Forget everything you think you know about sambuca
When you think of sambuca, the chances are you imagine sticky shots in a dark nightclub, that one friend who insists on buying a round after everyone has already had too much, dizziness, nausea, hangovers.
Sambuca has a place in the British psyche alongside Jagermeister and tequila as a drink of debauchery and trouble.
But there’s another side to sambuca, a more thoughtful, balanced and debonair side. Elderflower and coffee, for instance, are the traditional accompaniment to the anise flavoured Italian digestif, a cousin of Ricard, pastis and ouzo. Indeed, “Sambucus” is Latin for elderberry.
Sambuca is made from star anise, elderflower and sugar. It was first created in Civitavecchia, north-west of Rome, by Luigi Manzi around 1851.
Served neat on the rocks, it should be drunk after coffee as an “ammazzacaffe” or added instead of sugar in a caffe corretto. Seven coffee beans, representing the seven hills of Rome, should be lined up beside the drinker. A shot with one bean is called “con la mosca”, meaning “with the fly”. Three beans represent health, happiness and prosperity and the shot may be ignited to toast the coffee beans.
Founded in 1945 , Molinari is the best known sambuca brand. As well as the super-premium Molinari Extra, the Civitavecchia-based company also owns the popular Italian brand Limoncello Di Capri. The family-owned Italian brand is Rome’s only remaining spirit producer.
Manzi said he named the drink after the “sambuchelli” watermen who worked between Ischia island and Naples. Such is its prestige in its home country, Sambuca, whose most famous fan was Frank Sinatra, is the only brand in Italy allowed to have “Extra” after its name.
Dr John Walters’s English Spirit makes scratch-distilled, 42% abv English Sambuca. “One of the key things that makes this sambuca special is the base spirit: we’ve opted for the rarely encountered, traditional route of using an elderberry eau de vie rather than neutral grain spirit as a base. The difference is obvious in the smoothness, mouthfeel, and intensity of flavour.”
Dr Walters was one of the UK’s first premium craft distillers. In 2012, he launched the country’s first rum, Old Salt Rum, named after the salt depot in Dullingham, Cambridgeshire where he had his first distillery. As business boomed and the business expanded, he moved to Great Yeldham Hall in Essex and is opening a new distillery at Treguddick Manor, near Launceston in Cornwall.

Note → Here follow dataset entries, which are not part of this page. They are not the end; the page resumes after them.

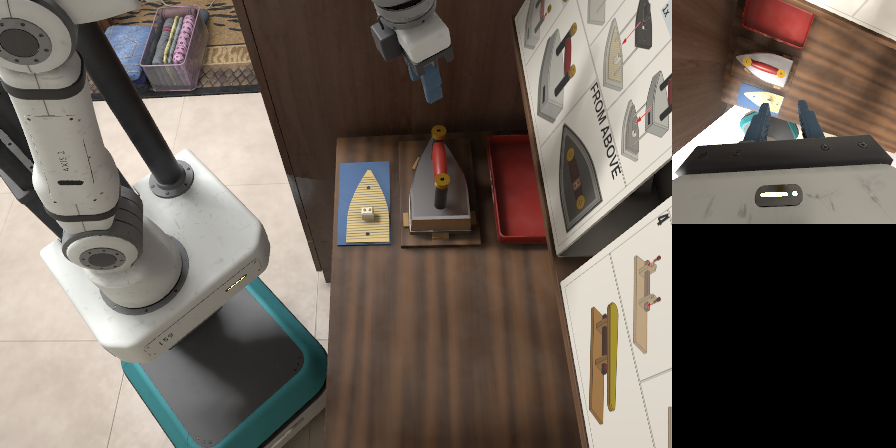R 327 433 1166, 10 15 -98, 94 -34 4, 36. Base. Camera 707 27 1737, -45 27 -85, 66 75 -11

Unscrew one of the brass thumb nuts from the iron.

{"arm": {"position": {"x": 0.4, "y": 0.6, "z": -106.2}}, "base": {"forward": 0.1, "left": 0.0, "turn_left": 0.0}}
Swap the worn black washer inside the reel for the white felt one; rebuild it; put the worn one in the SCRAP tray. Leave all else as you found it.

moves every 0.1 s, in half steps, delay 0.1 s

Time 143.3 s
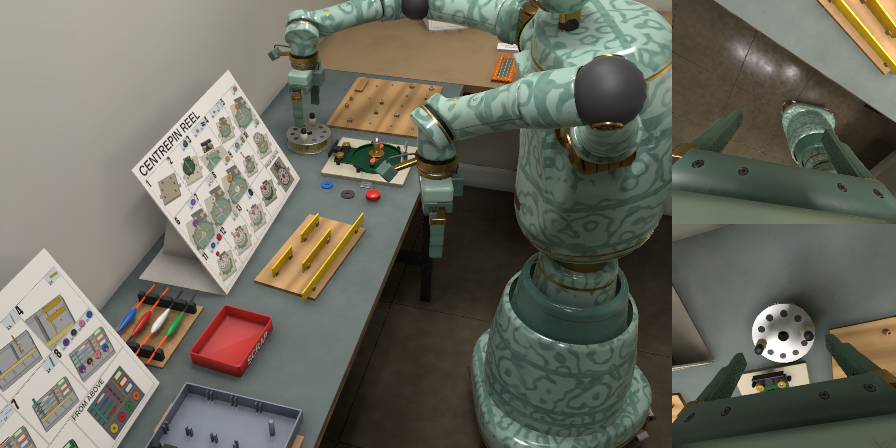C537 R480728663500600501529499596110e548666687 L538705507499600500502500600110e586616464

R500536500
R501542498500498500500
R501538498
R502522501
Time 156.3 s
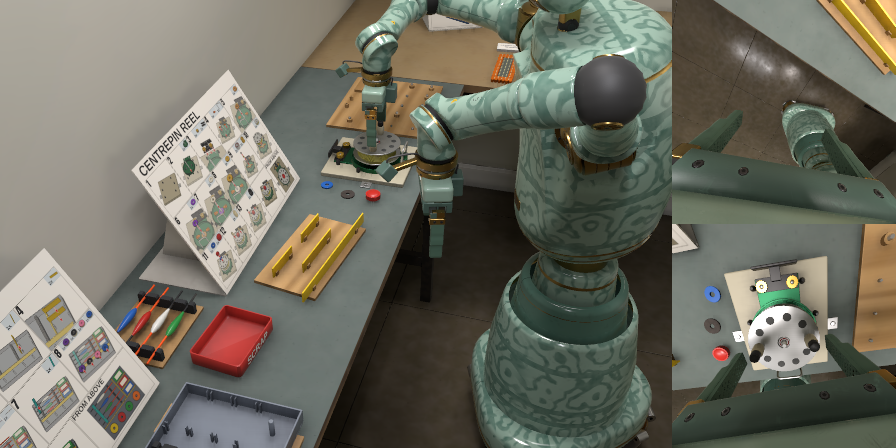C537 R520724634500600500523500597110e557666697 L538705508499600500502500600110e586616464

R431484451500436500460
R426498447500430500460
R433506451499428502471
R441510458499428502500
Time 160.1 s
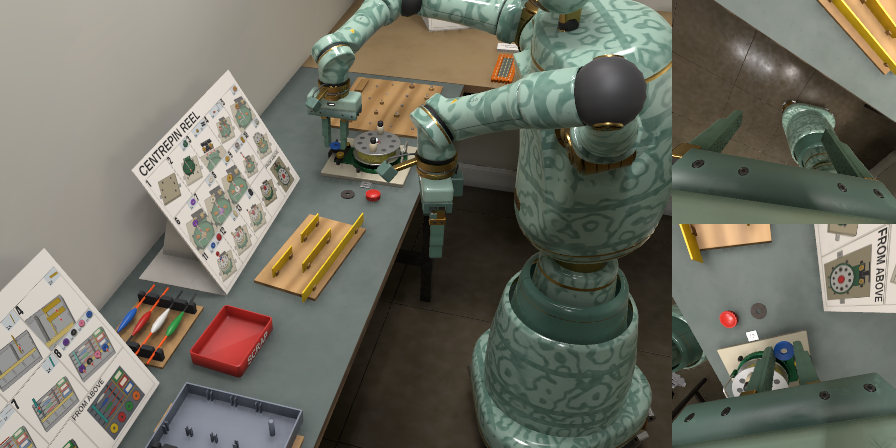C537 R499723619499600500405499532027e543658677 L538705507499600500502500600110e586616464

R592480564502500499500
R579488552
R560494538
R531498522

“With no need to mask a fiery base spirit, we add just the right amount of star anise into the still, which means extracting all the flavours we want, without going so far as to leach out the undesirable bits like tannins and bitter oils. Finally, we add English sugar; just enough to enhance the intrinsic flavours and bolster the luscious mouthfeel. It should revolutionise what many think about aniseed and convert them to staring at the melting ice and the lovely pearlescent haze.”

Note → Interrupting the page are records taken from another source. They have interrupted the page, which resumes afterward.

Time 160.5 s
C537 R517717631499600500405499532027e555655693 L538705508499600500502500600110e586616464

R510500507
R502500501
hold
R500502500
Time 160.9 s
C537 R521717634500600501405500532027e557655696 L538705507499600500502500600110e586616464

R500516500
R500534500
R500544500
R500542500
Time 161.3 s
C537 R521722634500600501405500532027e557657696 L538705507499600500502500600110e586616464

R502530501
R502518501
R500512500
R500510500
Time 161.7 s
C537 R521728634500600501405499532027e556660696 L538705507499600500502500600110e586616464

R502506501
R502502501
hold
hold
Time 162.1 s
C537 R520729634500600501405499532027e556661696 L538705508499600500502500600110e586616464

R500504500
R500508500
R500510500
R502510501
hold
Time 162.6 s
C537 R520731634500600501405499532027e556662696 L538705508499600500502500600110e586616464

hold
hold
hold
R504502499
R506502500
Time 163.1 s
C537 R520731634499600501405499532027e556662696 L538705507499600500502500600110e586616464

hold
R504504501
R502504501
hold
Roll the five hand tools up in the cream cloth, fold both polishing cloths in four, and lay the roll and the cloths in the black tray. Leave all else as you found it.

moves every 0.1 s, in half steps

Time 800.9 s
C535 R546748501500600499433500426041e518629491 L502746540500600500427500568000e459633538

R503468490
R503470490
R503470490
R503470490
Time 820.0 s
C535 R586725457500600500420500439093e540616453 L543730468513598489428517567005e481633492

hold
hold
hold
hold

Walters explains that aperitifs drive our blood sugar down and reduce hunger pangs. A digestif is also said to assist with the emulsification of fats in meals to aid digestion. “It’s great paired with Welsh lamb to settle the stomach. Basting the lamb with a few coatings of English Sambuca, mixed with chopped lavender and rosemary, makes for a cracking meal.”
And what about setting it on fire? “Burning it seems a complete waste to me. As well as a significant risk to one’s safety.”